Examples of such surfaces are coatings of end-products, such as pharmaceutical tablets, whose properties significantly influence both the delivery and the release of the drug compound. Other surfaces of great importance are all those that the drug comes in contact with during the formulation, storage and administration stages, and where each surface interaction may affect the stability of the drug.
Coatings on pharmaceutical tablets serve several purposes. Coatings are used to mask taste or odor, to protect the drug from the acid environment of the stomach or to protect the stomach lining from aggressive drugs. Coatings can also be designed to control the release profile of the drug. For whatever reason, the coating is applied to a tablet core, and one of the requirements for success is a good adhesion of the coating to the tablet.To ensure good adhesion, the coating formulation should spread completely over the surface of the tablet. Adhesion will be enhanced if there is some penetration into the pores of the tablet. Spreading of the coating formulation on the tablet surface can be evaluated through contact angle and surface free energy measurements. As surface porosity also plays a role, conjugated surface roughness measurements and determining the roughness corrected contact angles can give more insight to the issue.
In some cases, compressing a pharmaceutical substance into tablet form is not possible as it is shown to change its wetting properties. The Washburn method has thus been often used to determine the contact angle of drug compounds. The Washburn method has also been used to study wettability in processes such as dry polymer coating, where the contact angle of polymer powder against different additives is of interest.
Understanding the wetting behavior of powders is important to the pharmaceutical industry, where the use of different powders as drug compounds is typical.
The wettability of powders can be measured by using the Washburn method with Sigma 700/701. In the Washburn method, the contact angle is calculated from the weight increase over time when the powder is in contact with the liquid.
Due to better toxicity and side effect profiles, protein drugs are becoming more common than small molecules, which on the other hand are both easier to make and purify, and are much more stable. Antibodies in particular, are quite specific, binding only to their target molecule and causing less toxicity compared to small molecules which can have side effects and issues with non-specific interactions and toxicity.
A downside with proteins is that they are inherently less stable, more “sticky” and bind to whatever surfaces they interact with, which makes production, purification, and storage more difficult.
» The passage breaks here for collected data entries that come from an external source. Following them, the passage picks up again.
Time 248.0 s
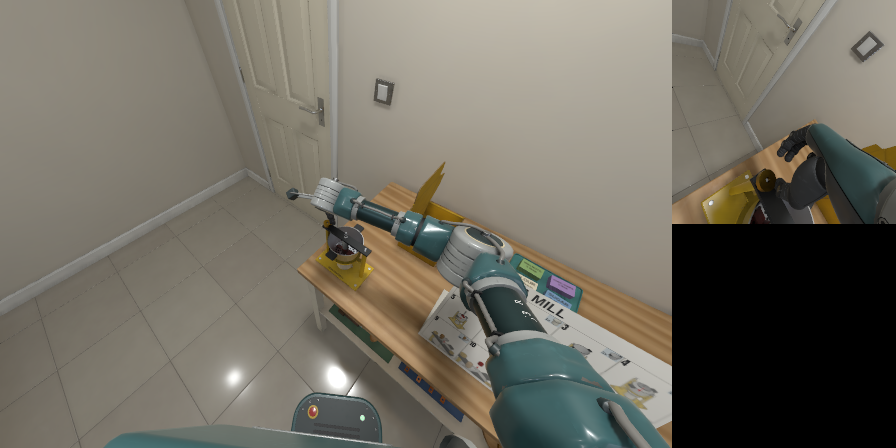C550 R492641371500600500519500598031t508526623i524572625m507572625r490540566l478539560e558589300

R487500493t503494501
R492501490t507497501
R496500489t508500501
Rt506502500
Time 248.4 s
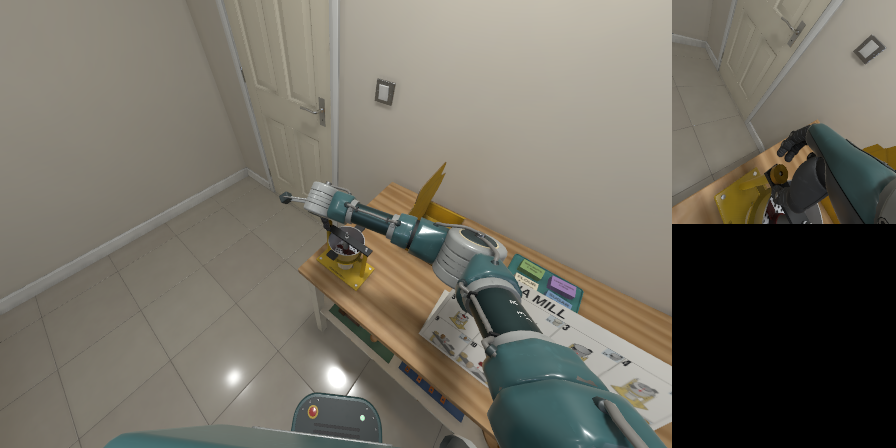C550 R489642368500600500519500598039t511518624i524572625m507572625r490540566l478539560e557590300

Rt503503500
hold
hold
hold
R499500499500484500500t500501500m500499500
During the manufacturing and formulation stages, the protein will meet a variety of materials, such as filters, tubing, vials, syringes and bag polymers, where each material presents a risk of protein adsorption, aggregation and loss of dose.
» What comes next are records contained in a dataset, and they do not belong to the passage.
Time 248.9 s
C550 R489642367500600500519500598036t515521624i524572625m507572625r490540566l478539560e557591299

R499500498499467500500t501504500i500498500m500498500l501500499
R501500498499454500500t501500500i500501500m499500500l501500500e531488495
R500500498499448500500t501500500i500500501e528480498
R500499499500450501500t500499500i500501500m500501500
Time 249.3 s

To minimize the loss of expensive therapeutic proteins during manufacturing and to ensure the development of a fully functional drug component at end-use, there is hence a need to analyze the protein stability in the formulation, storage and delivery stages, and to understand the propensity for proteins to aggregate in the presence of specific materials, at certain temperatures and protein concentrations, and in the presence of an excipient.
QSense® QCM-D is a label-free method that enables high precision characterization of protein-surface interactions and the effect of both surface, the surfactants, the protein concentration and storage factors, such as temperature.